Rating: Summary: Great (but that depends on how you look at 'great') Review: A fairly fast-paced history that follows the trail of Pragmatism from its origin onward via biographical sketches of the men involved in forming it. As has already been noted in other reviews, this is a book that you could probably spend months and months sifting through due to the density of the subject matter. The author does an excellent job of shedding light on other subjects during the era, like slavery and the racial theories of prominent scientists. Let me assure you, if you look at the past through the views that most of us hold today, there were few men in any part of the country that didn't hold views on race to make you cringe. For example, as silly as it might seem now, the most serious scientists of their time were divided as to whether or not the white and black races evolved from one common ancestor or evolved entirely independent of one another...i.e., we were created differently from day one.
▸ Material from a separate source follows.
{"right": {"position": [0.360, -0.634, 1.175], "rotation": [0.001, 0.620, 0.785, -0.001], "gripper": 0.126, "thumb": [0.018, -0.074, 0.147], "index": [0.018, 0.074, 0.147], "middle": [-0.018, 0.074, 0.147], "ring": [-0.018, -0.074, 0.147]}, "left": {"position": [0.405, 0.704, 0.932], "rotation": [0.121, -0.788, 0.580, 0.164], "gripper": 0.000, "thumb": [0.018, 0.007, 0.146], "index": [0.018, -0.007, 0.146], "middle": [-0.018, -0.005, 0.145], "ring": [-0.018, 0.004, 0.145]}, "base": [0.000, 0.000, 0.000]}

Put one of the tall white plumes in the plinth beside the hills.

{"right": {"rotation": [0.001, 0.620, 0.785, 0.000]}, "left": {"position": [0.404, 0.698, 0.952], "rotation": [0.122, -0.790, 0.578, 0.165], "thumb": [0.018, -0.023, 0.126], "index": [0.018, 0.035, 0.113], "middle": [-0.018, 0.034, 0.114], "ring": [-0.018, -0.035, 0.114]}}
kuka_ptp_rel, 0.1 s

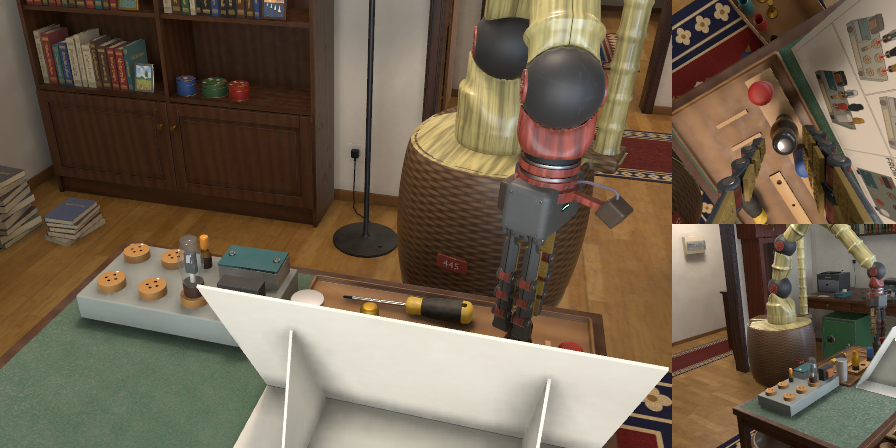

It's this very thing that reveals the beauty of science as something that builds on itself via verifiable data and, once your ideas fail the test, they go directly and swiftly into the dustbin of history. Philosophical systems not being something that spring into someone's head fully formed, Menand does a great job tracing all of the twists and turns that ultimately lead to what we refer to as the philosophy of Pragmatism. This book was much broader in scope than I thought it would be and intensely interesting in many ways. You'll likely add bios of Oliver Wendell Holmes, William James & John Dewey to your wish-list after reading this.